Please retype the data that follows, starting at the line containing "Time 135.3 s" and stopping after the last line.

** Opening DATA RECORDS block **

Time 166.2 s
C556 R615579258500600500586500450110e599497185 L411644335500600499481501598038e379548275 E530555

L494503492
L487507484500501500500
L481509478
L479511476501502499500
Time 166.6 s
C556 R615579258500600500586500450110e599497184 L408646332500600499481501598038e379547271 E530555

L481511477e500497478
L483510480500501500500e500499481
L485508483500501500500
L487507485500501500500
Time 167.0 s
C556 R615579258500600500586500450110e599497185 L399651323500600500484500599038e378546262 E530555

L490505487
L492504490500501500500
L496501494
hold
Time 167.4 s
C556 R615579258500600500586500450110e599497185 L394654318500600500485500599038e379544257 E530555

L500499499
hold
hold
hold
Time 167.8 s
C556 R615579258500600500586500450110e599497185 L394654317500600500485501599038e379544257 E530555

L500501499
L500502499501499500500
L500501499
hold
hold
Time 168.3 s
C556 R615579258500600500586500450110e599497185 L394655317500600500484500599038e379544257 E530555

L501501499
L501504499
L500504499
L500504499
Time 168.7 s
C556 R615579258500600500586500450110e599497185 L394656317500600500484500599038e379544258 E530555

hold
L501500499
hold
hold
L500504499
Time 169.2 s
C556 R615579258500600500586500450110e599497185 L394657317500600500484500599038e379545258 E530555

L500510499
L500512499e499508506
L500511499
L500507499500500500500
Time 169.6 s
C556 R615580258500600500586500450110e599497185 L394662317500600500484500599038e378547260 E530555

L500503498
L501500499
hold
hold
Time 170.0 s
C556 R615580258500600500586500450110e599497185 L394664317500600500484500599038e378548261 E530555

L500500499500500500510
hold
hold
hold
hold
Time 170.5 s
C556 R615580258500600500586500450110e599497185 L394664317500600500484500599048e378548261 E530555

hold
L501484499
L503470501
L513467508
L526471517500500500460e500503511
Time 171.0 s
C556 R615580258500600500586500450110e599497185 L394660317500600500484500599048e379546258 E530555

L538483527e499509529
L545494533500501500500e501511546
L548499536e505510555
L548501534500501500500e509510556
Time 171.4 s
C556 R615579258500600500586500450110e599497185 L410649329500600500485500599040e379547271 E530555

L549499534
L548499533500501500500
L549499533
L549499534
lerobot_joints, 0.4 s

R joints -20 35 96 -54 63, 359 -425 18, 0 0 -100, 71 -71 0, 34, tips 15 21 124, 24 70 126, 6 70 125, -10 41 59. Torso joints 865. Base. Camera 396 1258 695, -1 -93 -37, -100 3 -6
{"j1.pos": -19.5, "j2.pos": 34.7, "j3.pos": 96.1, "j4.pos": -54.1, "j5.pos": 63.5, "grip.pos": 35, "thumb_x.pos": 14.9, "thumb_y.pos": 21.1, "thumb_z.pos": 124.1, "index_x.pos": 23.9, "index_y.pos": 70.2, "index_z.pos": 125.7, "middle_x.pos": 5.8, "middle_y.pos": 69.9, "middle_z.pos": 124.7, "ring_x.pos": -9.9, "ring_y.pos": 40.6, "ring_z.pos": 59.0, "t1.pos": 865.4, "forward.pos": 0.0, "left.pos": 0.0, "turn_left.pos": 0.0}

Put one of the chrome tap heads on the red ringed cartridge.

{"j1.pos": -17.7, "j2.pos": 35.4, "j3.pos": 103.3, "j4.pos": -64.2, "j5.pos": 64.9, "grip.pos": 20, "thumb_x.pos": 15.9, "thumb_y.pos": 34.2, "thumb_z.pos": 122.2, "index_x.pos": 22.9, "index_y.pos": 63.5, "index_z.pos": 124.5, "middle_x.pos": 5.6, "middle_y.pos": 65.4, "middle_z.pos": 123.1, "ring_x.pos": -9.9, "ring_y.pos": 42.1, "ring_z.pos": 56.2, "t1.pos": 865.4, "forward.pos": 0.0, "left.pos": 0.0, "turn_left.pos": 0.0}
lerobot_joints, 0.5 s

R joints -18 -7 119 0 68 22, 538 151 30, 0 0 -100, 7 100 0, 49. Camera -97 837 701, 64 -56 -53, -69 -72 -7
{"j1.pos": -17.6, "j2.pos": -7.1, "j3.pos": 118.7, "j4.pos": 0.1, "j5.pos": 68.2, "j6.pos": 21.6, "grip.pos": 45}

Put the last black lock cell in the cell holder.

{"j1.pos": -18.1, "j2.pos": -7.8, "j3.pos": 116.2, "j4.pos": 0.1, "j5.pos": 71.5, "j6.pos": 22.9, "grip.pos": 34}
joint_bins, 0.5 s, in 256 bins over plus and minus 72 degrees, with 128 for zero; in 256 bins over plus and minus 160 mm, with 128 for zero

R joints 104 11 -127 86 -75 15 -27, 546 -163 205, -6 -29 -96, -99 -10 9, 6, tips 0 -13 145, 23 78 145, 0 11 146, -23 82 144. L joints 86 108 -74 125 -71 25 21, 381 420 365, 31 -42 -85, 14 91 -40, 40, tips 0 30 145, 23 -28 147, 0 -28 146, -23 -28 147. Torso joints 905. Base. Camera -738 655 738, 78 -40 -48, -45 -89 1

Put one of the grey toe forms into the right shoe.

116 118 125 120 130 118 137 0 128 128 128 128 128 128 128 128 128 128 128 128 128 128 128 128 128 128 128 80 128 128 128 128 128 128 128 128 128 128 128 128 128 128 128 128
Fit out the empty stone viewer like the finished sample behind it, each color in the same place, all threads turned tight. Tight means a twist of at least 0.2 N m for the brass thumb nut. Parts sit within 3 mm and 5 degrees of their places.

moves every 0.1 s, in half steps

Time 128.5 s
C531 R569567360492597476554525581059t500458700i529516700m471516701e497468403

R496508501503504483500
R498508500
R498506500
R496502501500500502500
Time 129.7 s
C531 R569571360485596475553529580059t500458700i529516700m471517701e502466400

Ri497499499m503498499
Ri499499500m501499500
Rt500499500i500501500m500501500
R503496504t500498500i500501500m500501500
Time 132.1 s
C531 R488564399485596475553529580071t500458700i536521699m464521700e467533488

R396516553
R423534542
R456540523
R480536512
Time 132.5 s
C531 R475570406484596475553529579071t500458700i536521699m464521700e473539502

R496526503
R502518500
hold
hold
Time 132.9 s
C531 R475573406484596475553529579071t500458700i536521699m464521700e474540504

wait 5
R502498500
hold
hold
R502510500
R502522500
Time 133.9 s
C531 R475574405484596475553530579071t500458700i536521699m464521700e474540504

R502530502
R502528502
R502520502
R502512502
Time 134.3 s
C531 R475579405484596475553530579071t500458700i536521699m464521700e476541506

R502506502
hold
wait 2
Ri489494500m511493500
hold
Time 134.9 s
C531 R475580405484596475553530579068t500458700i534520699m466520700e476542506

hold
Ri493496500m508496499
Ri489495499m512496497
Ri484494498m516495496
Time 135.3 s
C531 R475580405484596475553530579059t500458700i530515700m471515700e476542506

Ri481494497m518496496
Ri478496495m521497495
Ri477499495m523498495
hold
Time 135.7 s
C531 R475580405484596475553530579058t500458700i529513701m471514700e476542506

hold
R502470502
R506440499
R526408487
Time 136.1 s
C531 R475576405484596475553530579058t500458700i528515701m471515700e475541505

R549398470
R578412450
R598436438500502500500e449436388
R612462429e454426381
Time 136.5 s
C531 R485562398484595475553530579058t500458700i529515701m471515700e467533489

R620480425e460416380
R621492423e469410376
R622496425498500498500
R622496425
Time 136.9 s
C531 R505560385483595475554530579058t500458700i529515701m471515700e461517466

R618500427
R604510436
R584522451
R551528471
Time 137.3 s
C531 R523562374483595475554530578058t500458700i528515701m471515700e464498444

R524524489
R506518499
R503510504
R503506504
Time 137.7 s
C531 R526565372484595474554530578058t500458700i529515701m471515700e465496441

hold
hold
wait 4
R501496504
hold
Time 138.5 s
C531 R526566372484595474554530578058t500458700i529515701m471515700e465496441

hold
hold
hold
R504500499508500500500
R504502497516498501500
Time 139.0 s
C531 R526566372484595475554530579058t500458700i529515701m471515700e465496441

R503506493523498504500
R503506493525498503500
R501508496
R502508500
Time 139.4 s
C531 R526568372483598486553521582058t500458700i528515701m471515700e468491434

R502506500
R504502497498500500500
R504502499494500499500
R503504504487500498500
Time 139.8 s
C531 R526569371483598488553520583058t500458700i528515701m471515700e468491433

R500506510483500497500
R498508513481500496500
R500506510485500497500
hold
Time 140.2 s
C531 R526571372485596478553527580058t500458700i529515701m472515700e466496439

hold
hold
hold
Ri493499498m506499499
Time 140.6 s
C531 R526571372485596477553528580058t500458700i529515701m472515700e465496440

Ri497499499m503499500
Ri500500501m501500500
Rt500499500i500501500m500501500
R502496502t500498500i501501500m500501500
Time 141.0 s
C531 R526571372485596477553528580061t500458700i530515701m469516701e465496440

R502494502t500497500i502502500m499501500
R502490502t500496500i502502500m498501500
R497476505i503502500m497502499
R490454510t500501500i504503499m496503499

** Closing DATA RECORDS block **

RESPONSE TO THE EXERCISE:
Time 135.3 s
C531 R475580405484596475553530579059t500458700i530515700m471515700e476542506

Ri481494497m518496496
Ri478496495m521497495
Ri477499495m523498495
hold
Time 135.7 s
C531 R475580405484596475553530579058t500458700i529513701m471514700e476542506

hold
R502470502
R506440499
R526408487
Time 136.1 s
C531 R475576405484596475553530579058t500458700i528515701m471515700e475541505

R549398470
R578412450
R598436438500502500500e449436388
R612462429e454426381
Time 136.5 s
C531 R485562398484595475553530579058t500458700i529515701m471515700e467533489

R620480425e460416380
R621492423e469410376
R622496425498500498500
R622496425
Time 136.9 s
C531 R505560385483595475554530579058t500458700i529515701m471515700e461517466

R618500427
R604510436
R584522451
R551528471
Time 137.3 s
C531 R523562374483595475554530578058t500458700i528515701m471515700e464498444

R524524489
R506518499
R503510504
R503506504
Time 137.7 s
C531 R526565372484595474554530578058t500458700i529515701m471515700e465496441

hold
hold
wait 4
R501496504
hold
Time 138.5 s
C531 R526566372484595474554530578058t500458700i529515701m471515700e465496441

hold
hold
hold
R504500499508500500500
R504502497516498501500
Time 139.0 s
C531 R526566372484595475554530579058t500458700i529515701m471515700e465496441

R503506493523498504500
R503506493525498503500
R501508496
R502508500
Time 139.4 s
C531 R526568372483598486553521582058t500458700i528515701m471515700e468491434

R502506500
R504502497498500500500
R504502499494500499500
R503504504487500498500
Time 139.8 s
C531 R526569371483598488553520583058t500458700i528515701m471515700e468491433

R500506510483500497500
R498508513481500496500
R500506510485500497500
hold
Time 140.2 s
C531 R526571372485596478553527580058t500458700i529515701m472515700e466496439

hold
hold
hold
Ri493499498m506499499
Time 140.6 s
C531 R526571372485596477553528580058t500458700i529515701m472515700e465496440

Ri497499499m503499500
Ri500500501m501500500
Rt500499500i500501500m500501500
R502496502t500498500i501501500m500501500
Time 141.0 s
C531 R526571372485596477553528580061t500458700i530515701m469516701e465496440

R502494502t500497500i502502500m499501500
R502490502t500496500i502502500m498501500
R497476505i503502500m497502499
R490454510t500501500i504503499m496503499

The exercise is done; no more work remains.